John Wompas delivered the king's letter to Governor Leverett in June 1677, expecting that he would remove the restrictions on Wompas's land sales. However, the governor instead referred the case to the Indian Court presided over by Daniel Gookin. During the trial in June 1677, John Wompas was denounced by Nipmuc leaders and his uncles Anthony and Thomas Tray, who denied his authority to sell Nipmuc lands without the authorization of the sachem (Native leader) and the permission of fellow Nipmuc claimants to the land. Thwarted in his efforts to secure legal permission to sell land, Wompas began to sell it illegally.

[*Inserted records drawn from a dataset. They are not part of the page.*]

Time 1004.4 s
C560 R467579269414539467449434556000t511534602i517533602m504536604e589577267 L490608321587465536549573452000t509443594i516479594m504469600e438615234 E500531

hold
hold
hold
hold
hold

He also began broadcasting his knowledge of the colony's perilous political standing and publicly complaining about colony leaders' treatment of him and other Native people in the area.

== Prison ==
John Wompas spent time in prison at several points in his life:

- Spring 1673: Wompas was charged with drunkenness after a public fight with his wife Ann. He was held in the Boston prison until his fines were paid.

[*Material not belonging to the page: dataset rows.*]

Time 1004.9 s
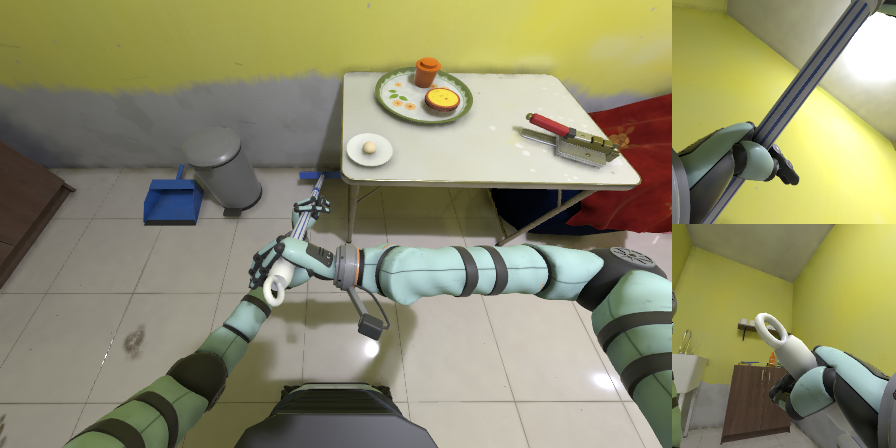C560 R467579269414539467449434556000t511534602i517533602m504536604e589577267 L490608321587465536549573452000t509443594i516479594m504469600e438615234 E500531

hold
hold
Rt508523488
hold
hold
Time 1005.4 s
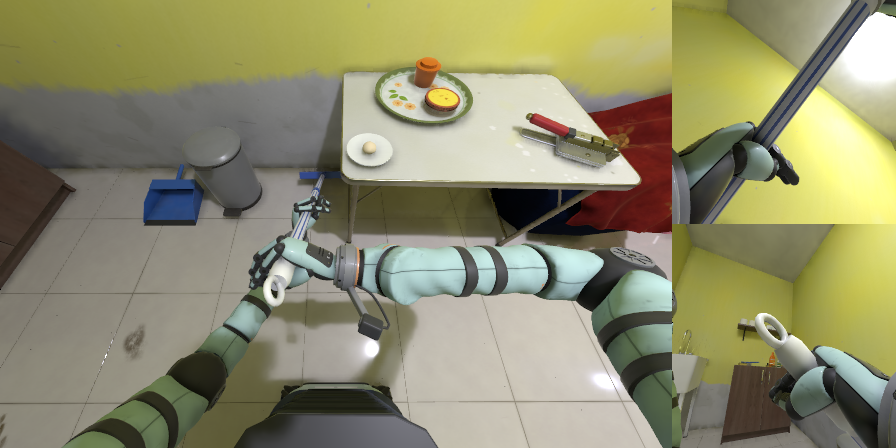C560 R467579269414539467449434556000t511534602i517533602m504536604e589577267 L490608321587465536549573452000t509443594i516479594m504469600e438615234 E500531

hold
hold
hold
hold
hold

- February - December 1676: Wompas spent nearly a year in debtors' prison in London, from February to December 1676.
- September 1677: Wompas openly mocked a crowd of townspeople in Cambridge, Massachusetts, for their military ineptness and their shaky political standing before the Crown. He also threatened them, asking "whether they never saw an Indian before" and, when they answered in the affirmative, replying, "You shall feel them too." For these threats, the town constable secured Wompas in the Cambridge jail. Wompas quickly escaped, was recaptured, and was imprisoned in the Boston jail, from which he was released on bond the following month.

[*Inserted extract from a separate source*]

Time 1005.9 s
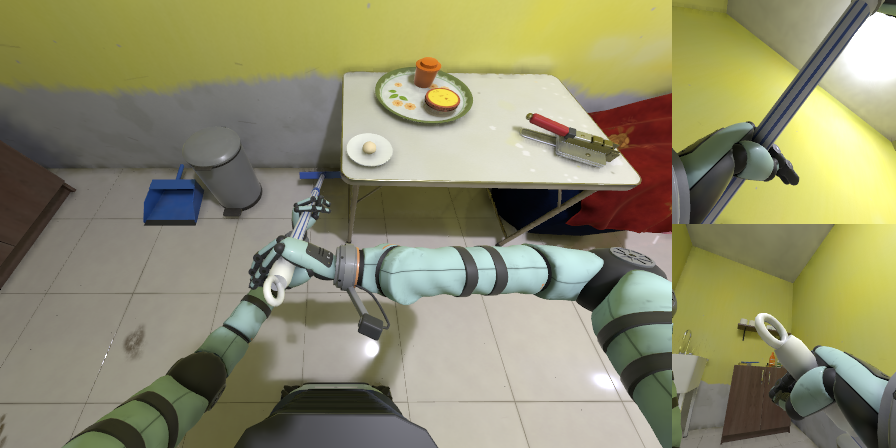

- May 1678: Wompas traveled to Fairfield, Connecticut, to claim land his wife had inherited from her father. Town leaders rejected his claims and imprisoned him. After his release, Wompas petitioned the Connecticut General Court for the land, but the court ruled against him.

== Death ==
After Wompas's attempt to claim land in Connecticut, he traveled south to New York, obtained a position on a ship's crew, and sailed back to England. While there, he wrote a second petition to King Charles II complaining of colonial mistreatment of himself and all Indians in New England. The king wrote another letter on Wompas's behalf, proclaiming that "not only the Petitioner but all such Indians of New England as are his subjects and submit peaceably and quietly to his Majesty's Government, shall likewise participate in his Royall Protection," and sent it to the governor of Connecticut on March 28, 1679. However, John Wompas never returned to New England. In the late summer of 1679, Wompas wrote a will in which he claimed the status of a sachem and bequeathed the Nipmuc land around Hassanamesit to his Nipmuc relatives. He died in September 1679 in London, England. The fact that Wompas created a will before he died indicates that his death was not unexpected, but the exact cause of his death is unknown.

== Legacy ==
John Wompas's legally-binding will helped protect the land of the Hassanamesit Nipmuc people. While he left a large amount of land to English colleagues, he specifically reserved all of Hassanamesit for his Nipmuc kinsmen John Awassamog, Norwaruunt, and Pomhammell. Because of this bequest, English beneficiaries of the will were forced to set aside four square miles of land for the Nipmucs within the eight square miles of the township granted to them by the Massachusetts General Court in 1704. Some of that four square miles of land is still in Nipmuc possession today—the only land in Massachusetts that has never left Native hands.